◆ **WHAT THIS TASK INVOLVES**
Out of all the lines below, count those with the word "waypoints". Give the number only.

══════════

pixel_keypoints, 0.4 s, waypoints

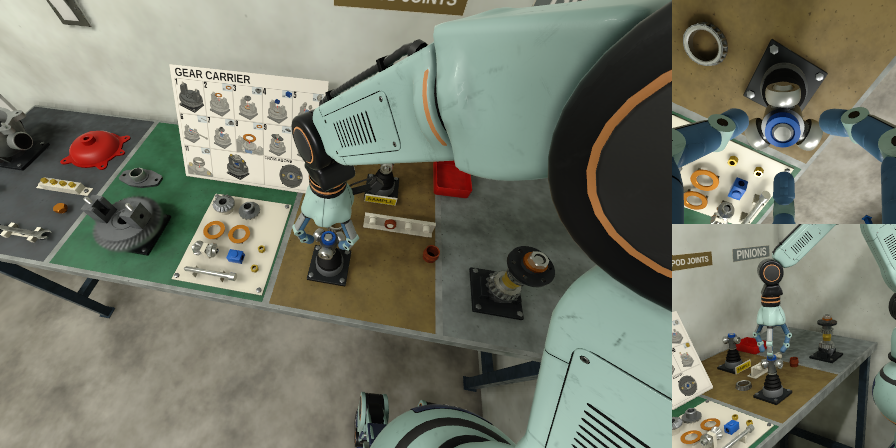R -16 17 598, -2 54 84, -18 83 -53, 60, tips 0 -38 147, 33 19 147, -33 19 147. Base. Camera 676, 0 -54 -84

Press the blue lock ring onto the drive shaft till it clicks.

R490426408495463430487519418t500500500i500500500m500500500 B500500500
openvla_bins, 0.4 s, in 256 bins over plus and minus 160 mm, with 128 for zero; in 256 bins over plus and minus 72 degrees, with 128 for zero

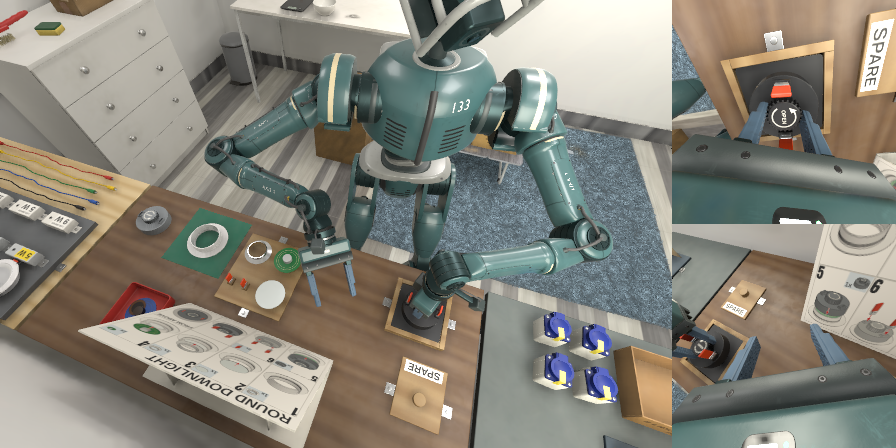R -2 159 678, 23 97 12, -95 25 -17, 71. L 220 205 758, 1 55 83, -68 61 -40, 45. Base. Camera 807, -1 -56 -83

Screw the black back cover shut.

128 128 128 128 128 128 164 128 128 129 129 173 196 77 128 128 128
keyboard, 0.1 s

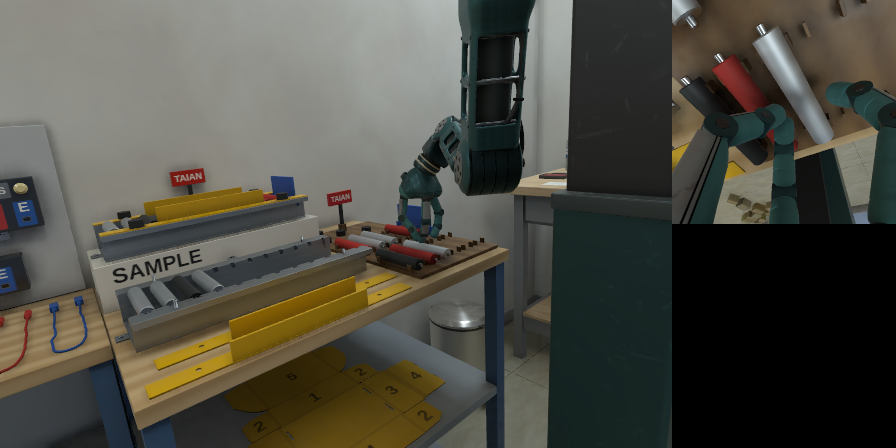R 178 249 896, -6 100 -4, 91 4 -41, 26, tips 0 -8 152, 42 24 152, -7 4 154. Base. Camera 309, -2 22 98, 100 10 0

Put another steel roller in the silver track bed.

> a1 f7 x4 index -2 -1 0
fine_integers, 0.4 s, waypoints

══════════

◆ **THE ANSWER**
2